Non, le type du futur, le futuresque, tel que je l’entends, n’est pas rassurant.
Son anxiété le pousse à se répéter, encore et toujours.
Et parler de lui à la troisième personne ne lui est pas étranger, non.
Oh non, loin de là.

I Repeat Myself When Under Stress I Repeat Myself When Under ...
King Crimson, Indiscipline
[I repeat myself when under stress (…)]

Il est un peu difficile de se défendre soi-même quand on existe comme tel.
Et c’est encore plus vrai face à autrui, dont les émotions ont tôt fait de les pousser à s’attribuer la culpabilité de cet état, comme s’il s’agissait d’une réaction à leur encontre, alors qu’il aurait déjà fallu qu’ils soient capables de la provoquer (autrement dit, ce sont eux qui réagissent) !
Psychologiquement, c’est du déphasé permanent, ou dépersonnalisation/déréalisation quand on veut être précis avec les termes, respecter les usages. Moi, je préfère appeler cela de la « téléportation ».
D’aucuns parmi mes amis, diront, « Shapeshifting ».
Peu m’importe, égoïstement parlant, c’est exactement la même chose.

Le futuresque n’est pas indifférent. Il est simplement absent.
Il n’a pas affiché une pancarte « Ne pas déranger » …
Oui, on eut, a et aura tôt fait de me dire:
« Tu n’as qu’à faire un effort, ouvre toi aux autres bon sang si tu veux qu’ils te rendent la pareille! »
D’accord, d’accord. Imaginez une porte, s’il vous plaît, à l’instant. Une grande et belle porte de hall d’entrée, type palais, château fort. Un truc classe.
Imaginez vous lui faire face. Tournez vous vers elle.
C’est bon?

Voilà, vous pouvez vous retourner maintenant, je suis sorti par la fenêtre.

Je n’ai qu’une théorie, très simple:
On peut être dans des endroits et en des temps multiples.
Simultanément.
Ce n’est pas que le futuresque n’est pas ici, avec vous.
Vous n’avez simplement pas fait le bon rituel pour l’invoquer.
Si je puis me permettre une petite pique,
La technologie de Jean-Luc Mélenchon est obsolète…

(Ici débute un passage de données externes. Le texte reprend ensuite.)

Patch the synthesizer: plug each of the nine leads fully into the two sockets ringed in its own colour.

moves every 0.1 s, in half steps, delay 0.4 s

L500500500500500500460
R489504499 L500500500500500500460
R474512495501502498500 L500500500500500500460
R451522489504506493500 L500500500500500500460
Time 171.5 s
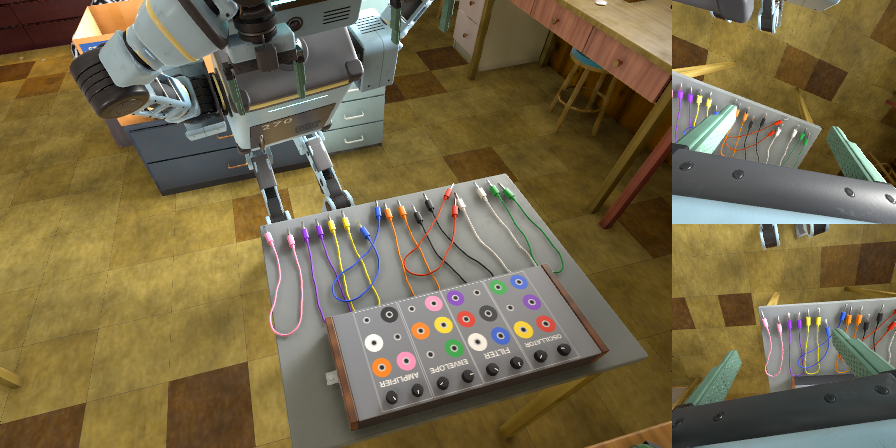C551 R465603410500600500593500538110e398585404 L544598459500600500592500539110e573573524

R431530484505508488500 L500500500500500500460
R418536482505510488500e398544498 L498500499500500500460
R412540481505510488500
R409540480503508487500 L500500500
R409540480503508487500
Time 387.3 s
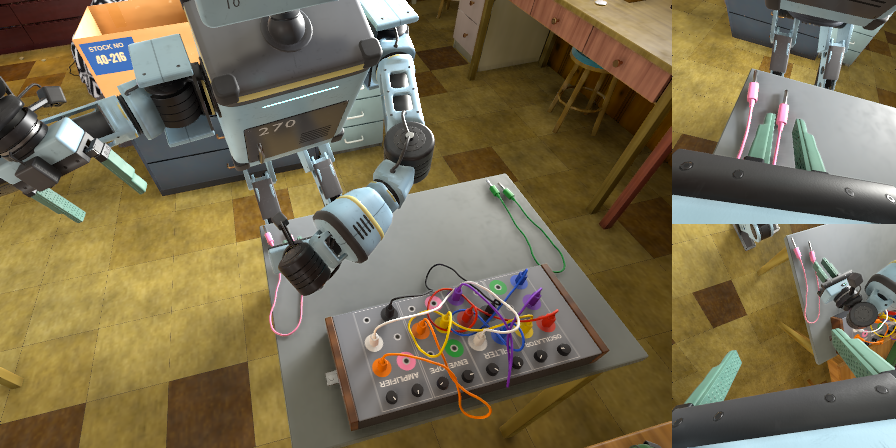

Jean-Luc Mélenchon apparaît en meeting sous forme d'hologramme
De là d’où je viens, les hologrammes sont nettement plus performants.
On les nomme « Avatars ».

Lecteur, Lectrice, je voulais quand même que tu saches que si je ne communique pas, je pense à toi quand même, entre deux projets avortés, car pas rentables.
Même si ça ne représente qu’une seconde.